Doña Encarna hace un amago de hablar, pero no lo consigue.
- - La hora de la siesta es sagrada, Doña Felisa, el momento más feliz del día. Cuando los ángeles se repliegan del sol para que este no les estropee las alas, por eso Sevilla entera hierve de calor. Y es cuando me despojo de este pijama blanco y me hago invisible. Paseo por la ciudad sin que nadie me vea. No sabe usted, Doña Eloísa, lo pesado que es tener que ir saludando a todo el mundo. Adiós, Señor Conde; Que guapo esta hoy Señor conde; cuidadito con las mocitas señor conde... y así por toda la ciudad. Ni se imagina usted lo que cambia la ciudad cuando se la ve con otros ojos. A la hora de la siesta está llena únicamente de japoneses con cámaras de fotos. ¡cómo han cambiado los tiempos! Y eso que me lo dijo mi gran amigo el difunto Caudillo, aunque yo en la intimidad le llamaba Franquito, porque ambos fuimos compañeros de literas en el frente. Él me pidió que fuese su mano derecha, que teníamos mucho por hacer y tendríamos un país rendido a nuestros pies, pero yo no pude caminar junto a él, Doña Eugenia. Yo siempre he sido libre, libre. Nunca me he aferrado a nadie ni a nada. Y sí, es cierto las habladurías que corren por toda Sevilla, yo fui el amante preferido de la Duquesa de Alba, pero nunca, nunca hablaré sobre ello ni me haré las pruebas esas de nombre raro para saber si el hijo mayor es mío o no.
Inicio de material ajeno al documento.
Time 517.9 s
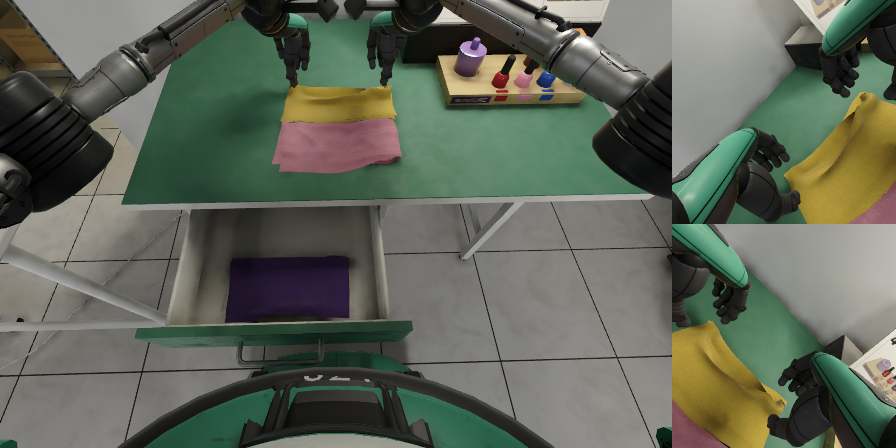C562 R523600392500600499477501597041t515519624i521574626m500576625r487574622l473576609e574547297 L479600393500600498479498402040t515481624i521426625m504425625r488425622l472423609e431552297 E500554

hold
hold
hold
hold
Yo soy un hombre, señora Marquesa, todo un caballero y valgo más por lo que callo que por lo que cuento.
- Doña Encarna mira fijamente al diminuto hombre con la bata blanca que tiene enfrente. Ya no tiene ganas de decir nada.
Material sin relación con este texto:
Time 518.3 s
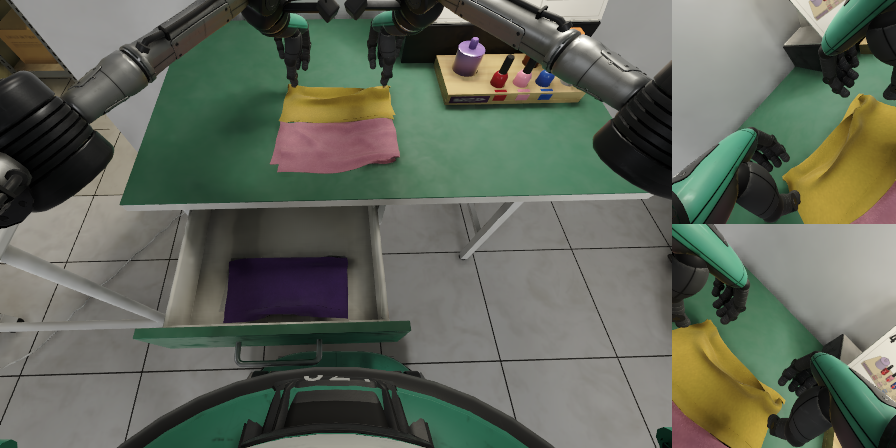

- -Pues le voy a comentar una cosa, Doña Engracia, que la peor hora es al anochecer. Cuando el sol decide ocultarse para reponer fuerzas y las damiselas sacan sus mejores galas para pasear por la calle Sierpes, pero a mi me da miedo porque es la hora dónde la muerte decide salir a pasear. ¿Sabe usted que la mayoría de las muertes se producen por la noche? Sí, yo lo sé. No le puedo rebelar el secreto de porqué lo sé, pero créame usted que se muy bien lo que me digo, por eso yo le temo a la noche. En la noche no hay campanas para saber la hora, ni lindas damiselas a quien preguntársela y supongamos, Doña Isabel, que yo me muero de noche, ¿cómo voy a poder cumplir mi horario?